Отца он поминал часто. Что вот любил его отец некогда одну русскую женщину, очень любил, хотел с ней остаться. Но мать-злодейка, в смысле жена отца, легла костьми, чтоб разрушить эту идиллию, не отпустила. Так и живет его отец без любви. И он, скорее всего, повторит его судьбу. Потому что уж на что отец —
Надо ль говорить, что Мешан стал для меня божеством и все, что он говорил, имело исключительную ценность. Я не знала его отца, но родные Мешана божествами наверняка не были, иначе б они понимали: Мешан любит ходить в свитере и любит меня, и этому нельзя прекословить. Я надела его свитер. Он напрягся:
— Это мой свитер.
— Ну да.
— Можешь поносить его дома, но потом отдай.
Он все время боялся, что я у него что-то отниму. Ночью портмоне прятал под подушку. Ничто не могло меня разочаровать. Мешан предавался фантазиям: как мы купим стиральную машину (у Оболтуса не было), снимем хорошую квартиру, и я видела этот наш будущий быт почти наяву. В августе у него отпуск, поедем к морю. Но в середине июня Мешан собрал вещи и ушел навсегда. Нет, он не сможет изменить свою жизнь. Жена дошла до министра, зреет страшный скандал.

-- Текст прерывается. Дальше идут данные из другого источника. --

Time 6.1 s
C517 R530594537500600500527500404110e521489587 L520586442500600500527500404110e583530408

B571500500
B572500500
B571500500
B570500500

У меня больше не получалось жить. Секунды, причинявшие острую боль, складывались в бесконечные минуты, те в непереносимые часы, надо было что-то делать. Но что? Я нашла визитку Дени. Он ведь все правильно тогда сказал. Набрала номер, думала, долго буду напоминать, где познакомились, но он узнал мгновенно.
— Мне очень плохо, — сказала я. — Я сейчас приеду.
— Очнитесь, — Дени тряс меня за плечи, — вам не нужен этот плохой, злой (
Разве можно было мне говорить такие вещи! То же, что подписать смертный приговор.
— Поймите, дело не в жене, дело в том, что он… ну как если бы у вас он работал бы в КГБ, он не может быть с вами, но он вам и не нужен, вы должны писать, не тратьте свою жизнь на эту глупость, вы будете жалеть. Вы меня не слышите.
— Слышу. Мы поедем вместе отдыхать?
— Вы не слушаете.
— Слушаю, но вы не сказали, поедем ли мы…
— Да, поедете.
Ура, жизнь возвращается, она возможна и даже вероятна, мы поедем вместе, а это самое главное. Но Дени упорно твердит: «Вы должны писать». Зачем мне писать, если смысл жизни — в Мешане? И он, конечно, звонит и опять приходит навсегда с вещами. Что-то это мне напоминает: отрочество. Мама, окунавшая меня то в лед, то в пламень. Теперь, как и тогда, я жду одного: что все станет хорошо наконец раз и навсегда. Я готова ждать, нельзя же не дождаться!
Мы чудесно отдохнули. Приехали домой, Мешан выложил мою сумку из машины, сказал, что теперь все кончено, и уехал. Я плакала все время. Шла по улице, вытирала слезы и смотрела на прохожих: откуда у них такая сила воли, что они могут идти и не плакать? У меня так не получалось. Потом мы сняли квартиру, правда, стиральную машину не покупали, только книжную полку в «Икее», Мешан бегал туда и обратно — навсегда — с вещами, я верила в светлое будущее, тем более что я стала богатой, мне дали премию, но худшее для Мешана все же случилось, его отозвали. Понизили, унизили, посадили на маленькую зарплату. База у него теперь была в Брюсселе, откуда надо было разъезжать по бывшим советским самым диким республикам. Но он приезжал на уик-энд и строил планы по перевозу меня на свою родину. Уже нашел для нас квартиру. Потом потерял. Опять нашел. Дени, совершенно непонятно почему проявлявший обо мне заботу (да понятно, конечно, его послали Высшие Силы), продолжал уговаривать меня отказаться от безумия, а как было отказаться, если мной уже распоряжалось безумие, бесы играли моей головой в футбол, и мир, когда-то такой просторный, ограничивался потолком комнаты, стенами, я стала пить, даже спиваться, чтоб наполнить пустоту, которая распирала изнутри, вызывая пронзительную физическую боль. Я выходила на балкон, обдумывая, достаточно ли этажей, чтоб наверняка, — выходило, что недостаточно. Почему же раньше такой выход никогда не казался мне выходом? Я не помнила. Ангел Кристина смотрела на меня грустными глазами и говорила то же, что Дени, но мягко и заметила, что когда я езжу в Москву, мне лучше. Приняв решение, главное — не оглядываться. Оглянешься — все, превратишься в соляной столб.